Understanding a code-example from the Intel Intrinsics Guide

I am trying to learn what _mm256_permute2f128_ps() does, but can't fully understand the intel's code-example.

DEFINE SELECT4(src1, src2, control) {
    CASE(control[1:0]) OF
    0:  tmp[127:0] := src1[127:0]
    1:  tmp[127:0] := src1[255:128]
    2:  tmp[127:0] := src2[127:0]
    3:  tmp[127:0] := src2[255:128]
    ESAC
    IF control[3]
        tmp[127:0] := 0
    FI
    RETURN tmp[127:0]
}
dst[127:0] := SELECT4(a[255:0], b[255:0], imm8[3:0])
dst[255:128] := SELECT4(a[255:0], b[255:0], imm8[7:4])
dst[MAX:256] := 0

Specifically, I don't understand:

the imm8[3:0] notation. Are they using it as a 4-byte mask? But I've seen people invoke _mm256_permute2f128_pd(myVec, myVec, 5), where imm8 is used as a number (number 5).
Inside the SELECT4 function, what does control[1:0] mean? Is control a byte-mask, or used as a number? How many bytes is it made of?
why IF control[3] is used in intel's example. Doesn't it undo the choice 3: inside CASE? Why would we ever want to set tmp[127 to 0] to zero, if we've been outputting into it?

Solution

The [x:y] notations always refers to bitnumbers in this case. E.g., if you pass 5 as the imm8 argument, then (because 5==0b00000101) imm8[3:0]==0b0101==5 and if that was passed as control to the SELECT4 macro, you would get control[3]==0==false and control[1:0]==0b01==1. The control[2] bit would be ignored.

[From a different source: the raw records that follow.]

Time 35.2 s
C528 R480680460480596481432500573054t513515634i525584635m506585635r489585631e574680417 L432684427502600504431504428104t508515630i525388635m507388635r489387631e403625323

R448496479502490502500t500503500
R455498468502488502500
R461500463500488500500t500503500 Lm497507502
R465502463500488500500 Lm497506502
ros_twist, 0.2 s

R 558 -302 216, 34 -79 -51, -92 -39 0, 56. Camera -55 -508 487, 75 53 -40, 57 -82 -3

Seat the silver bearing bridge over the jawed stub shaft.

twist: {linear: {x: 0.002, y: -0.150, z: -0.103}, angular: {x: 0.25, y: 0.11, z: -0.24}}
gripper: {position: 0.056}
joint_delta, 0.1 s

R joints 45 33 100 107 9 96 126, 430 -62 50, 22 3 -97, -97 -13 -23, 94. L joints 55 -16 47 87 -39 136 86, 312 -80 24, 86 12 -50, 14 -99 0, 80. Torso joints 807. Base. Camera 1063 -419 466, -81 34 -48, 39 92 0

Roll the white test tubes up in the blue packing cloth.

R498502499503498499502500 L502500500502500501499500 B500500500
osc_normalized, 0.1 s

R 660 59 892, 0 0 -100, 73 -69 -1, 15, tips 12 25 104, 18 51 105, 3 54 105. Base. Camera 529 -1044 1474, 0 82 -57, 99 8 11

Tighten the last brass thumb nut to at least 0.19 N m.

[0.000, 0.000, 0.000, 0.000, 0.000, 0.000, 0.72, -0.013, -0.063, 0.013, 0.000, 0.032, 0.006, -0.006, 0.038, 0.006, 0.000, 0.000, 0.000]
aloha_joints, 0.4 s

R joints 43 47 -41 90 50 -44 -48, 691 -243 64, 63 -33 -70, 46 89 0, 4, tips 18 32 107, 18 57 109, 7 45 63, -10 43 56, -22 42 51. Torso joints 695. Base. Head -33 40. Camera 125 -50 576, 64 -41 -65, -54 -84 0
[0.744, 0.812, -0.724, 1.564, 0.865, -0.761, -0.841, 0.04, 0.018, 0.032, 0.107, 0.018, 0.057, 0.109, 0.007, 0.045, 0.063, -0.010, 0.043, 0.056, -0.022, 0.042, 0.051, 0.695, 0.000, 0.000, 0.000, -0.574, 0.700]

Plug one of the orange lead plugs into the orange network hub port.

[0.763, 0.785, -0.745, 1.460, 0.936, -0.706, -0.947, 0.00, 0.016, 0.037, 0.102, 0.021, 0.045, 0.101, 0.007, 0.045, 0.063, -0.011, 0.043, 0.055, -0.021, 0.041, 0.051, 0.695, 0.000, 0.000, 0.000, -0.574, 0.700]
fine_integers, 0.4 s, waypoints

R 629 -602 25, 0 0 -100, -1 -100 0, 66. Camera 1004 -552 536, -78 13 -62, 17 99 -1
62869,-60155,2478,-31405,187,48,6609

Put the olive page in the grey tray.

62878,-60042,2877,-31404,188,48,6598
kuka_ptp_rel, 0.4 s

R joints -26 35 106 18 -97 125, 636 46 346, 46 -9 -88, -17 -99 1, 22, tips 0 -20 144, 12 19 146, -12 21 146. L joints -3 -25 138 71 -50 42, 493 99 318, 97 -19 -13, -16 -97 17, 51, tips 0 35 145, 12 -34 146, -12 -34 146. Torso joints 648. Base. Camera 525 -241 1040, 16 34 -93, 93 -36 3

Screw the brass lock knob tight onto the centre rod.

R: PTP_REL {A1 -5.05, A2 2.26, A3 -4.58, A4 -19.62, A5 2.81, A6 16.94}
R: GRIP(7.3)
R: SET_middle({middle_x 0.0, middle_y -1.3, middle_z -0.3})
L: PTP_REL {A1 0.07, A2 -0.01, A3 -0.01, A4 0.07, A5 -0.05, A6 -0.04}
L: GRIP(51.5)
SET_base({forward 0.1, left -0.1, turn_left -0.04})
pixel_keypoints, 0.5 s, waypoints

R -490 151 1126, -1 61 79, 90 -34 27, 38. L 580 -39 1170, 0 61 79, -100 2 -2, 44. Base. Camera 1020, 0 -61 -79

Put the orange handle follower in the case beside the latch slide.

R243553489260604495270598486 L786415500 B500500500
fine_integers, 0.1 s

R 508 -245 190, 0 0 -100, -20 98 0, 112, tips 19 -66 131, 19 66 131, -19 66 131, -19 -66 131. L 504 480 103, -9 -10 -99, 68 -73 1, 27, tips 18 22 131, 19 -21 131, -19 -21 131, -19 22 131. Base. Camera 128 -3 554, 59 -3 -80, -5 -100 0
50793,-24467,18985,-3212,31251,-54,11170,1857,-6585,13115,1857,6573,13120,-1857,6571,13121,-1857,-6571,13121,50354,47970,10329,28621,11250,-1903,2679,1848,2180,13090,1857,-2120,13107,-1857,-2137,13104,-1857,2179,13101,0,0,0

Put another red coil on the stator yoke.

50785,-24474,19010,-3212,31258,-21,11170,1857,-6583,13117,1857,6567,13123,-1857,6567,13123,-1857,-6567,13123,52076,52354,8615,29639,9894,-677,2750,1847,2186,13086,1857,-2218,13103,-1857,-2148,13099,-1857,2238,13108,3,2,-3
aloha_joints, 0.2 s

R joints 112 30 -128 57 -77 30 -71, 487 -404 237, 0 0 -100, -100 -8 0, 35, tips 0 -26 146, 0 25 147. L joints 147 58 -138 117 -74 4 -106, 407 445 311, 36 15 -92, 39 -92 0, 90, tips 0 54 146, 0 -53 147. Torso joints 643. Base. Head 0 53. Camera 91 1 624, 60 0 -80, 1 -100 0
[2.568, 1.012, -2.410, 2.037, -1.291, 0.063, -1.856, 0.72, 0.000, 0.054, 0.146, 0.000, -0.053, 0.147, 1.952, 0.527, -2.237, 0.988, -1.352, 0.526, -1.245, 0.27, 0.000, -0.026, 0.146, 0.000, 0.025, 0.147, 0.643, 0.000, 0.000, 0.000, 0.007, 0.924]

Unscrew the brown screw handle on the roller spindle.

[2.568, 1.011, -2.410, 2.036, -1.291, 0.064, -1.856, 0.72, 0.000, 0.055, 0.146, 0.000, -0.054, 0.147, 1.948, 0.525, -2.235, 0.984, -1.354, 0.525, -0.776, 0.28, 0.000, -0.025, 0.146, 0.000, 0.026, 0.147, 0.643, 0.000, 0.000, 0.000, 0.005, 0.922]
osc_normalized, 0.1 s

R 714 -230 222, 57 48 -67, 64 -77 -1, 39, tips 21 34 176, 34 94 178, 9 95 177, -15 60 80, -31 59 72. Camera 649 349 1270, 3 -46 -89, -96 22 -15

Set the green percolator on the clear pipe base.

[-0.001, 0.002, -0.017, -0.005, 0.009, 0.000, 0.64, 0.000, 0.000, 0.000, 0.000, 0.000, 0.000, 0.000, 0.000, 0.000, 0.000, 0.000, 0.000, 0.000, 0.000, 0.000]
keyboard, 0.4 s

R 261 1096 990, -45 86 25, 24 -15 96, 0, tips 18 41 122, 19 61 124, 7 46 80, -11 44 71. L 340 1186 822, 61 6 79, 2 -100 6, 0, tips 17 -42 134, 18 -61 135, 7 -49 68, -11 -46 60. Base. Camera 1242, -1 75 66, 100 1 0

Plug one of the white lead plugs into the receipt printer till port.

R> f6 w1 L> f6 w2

Fully evaluating this, you get

dst[127:0]   := SELECT4(a[255:0], b[255:0], 5) == a[255:128]
dst[255:128] := SELECT4(a[255:0], b[255:0], 0) == a[127:0]

That means this would switch the upper and lower half of the a register and store it into the dst register.

The dst[MAX:256] := 0 is only relevant for architectures with larger registers (if you have AVX-512), i.e., it sets everything above bit 255 to zero. This is in contrast to legacy SSE instructions, which (if executed on CPUs with AVX-support) would leave the upper half unchanged (and producing false dependencies -- see this related question).